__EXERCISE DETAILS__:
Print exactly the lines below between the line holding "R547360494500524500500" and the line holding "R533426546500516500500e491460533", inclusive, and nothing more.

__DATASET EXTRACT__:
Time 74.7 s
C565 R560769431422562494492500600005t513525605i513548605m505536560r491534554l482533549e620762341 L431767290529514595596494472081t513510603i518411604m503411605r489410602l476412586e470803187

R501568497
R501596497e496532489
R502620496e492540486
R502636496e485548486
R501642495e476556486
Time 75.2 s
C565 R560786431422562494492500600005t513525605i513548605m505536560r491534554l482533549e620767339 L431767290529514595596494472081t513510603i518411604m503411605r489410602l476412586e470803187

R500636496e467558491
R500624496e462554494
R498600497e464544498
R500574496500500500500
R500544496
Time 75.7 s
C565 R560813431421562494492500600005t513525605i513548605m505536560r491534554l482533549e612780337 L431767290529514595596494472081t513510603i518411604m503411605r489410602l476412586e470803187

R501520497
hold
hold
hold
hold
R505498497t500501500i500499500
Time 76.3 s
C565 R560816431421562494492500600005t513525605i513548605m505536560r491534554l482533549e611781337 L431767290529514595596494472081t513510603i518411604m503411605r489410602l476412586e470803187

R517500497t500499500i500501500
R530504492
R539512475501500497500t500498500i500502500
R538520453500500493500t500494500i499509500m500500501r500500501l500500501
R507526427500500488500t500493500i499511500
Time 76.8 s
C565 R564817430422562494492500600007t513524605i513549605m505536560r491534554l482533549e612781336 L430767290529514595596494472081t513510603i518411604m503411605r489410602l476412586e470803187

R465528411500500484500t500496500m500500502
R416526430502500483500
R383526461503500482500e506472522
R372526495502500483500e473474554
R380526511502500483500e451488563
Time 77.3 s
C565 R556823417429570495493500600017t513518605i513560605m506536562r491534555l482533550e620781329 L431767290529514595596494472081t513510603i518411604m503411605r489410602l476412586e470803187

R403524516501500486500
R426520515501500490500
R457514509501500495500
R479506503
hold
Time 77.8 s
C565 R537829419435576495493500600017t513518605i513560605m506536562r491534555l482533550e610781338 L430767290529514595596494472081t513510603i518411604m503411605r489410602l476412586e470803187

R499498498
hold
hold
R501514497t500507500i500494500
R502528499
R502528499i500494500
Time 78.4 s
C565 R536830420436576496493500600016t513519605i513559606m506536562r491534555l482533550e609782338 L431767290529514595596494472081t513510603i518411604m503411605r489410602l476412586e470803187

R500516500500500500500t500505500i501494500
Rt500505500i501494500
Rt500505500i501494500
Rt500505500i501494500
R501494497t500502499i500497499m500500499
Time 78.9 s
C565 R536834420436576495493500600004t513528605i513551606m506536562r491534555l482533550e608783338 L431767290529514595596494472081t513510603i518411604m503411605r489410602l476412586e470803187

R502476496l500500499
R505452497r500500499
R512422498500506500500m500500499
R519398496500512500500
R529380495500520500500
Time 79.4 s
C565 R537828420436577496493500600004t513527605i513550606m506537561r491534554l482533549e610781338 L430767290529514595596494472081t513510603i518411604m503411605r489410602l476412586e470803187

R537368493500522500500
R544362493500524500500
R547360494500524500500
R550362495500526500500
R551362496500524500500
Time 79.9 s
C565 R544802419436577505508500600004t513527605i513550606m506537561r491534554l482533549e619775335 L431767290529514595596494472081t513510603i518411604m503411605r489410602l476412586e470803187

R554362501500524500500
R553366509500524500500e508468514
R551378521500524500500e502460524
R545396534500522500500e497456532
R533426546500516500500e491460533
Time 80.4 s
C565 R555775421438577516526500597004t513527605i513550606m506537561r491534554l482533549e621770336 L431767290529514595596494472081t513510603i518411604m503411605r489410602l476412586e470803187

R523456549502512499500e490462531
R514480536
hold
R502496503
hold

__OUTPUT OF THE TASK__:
R547360494500524500500
R550362495500526500500
R551362496500524500500
Time 79.9 s
C565 R544802419436577505508500600004t513527605i513550606m506537561r491534554l482533549e619775335 L431767290529514595596494472081t513510603i518411604m503411605r489410602l476412586e470803187

R554362501500524500500
R553366509500524500500e508468514
R551378521500524500500e502460524
R545396534500522500500e497456532
R533426546500516500500e491460533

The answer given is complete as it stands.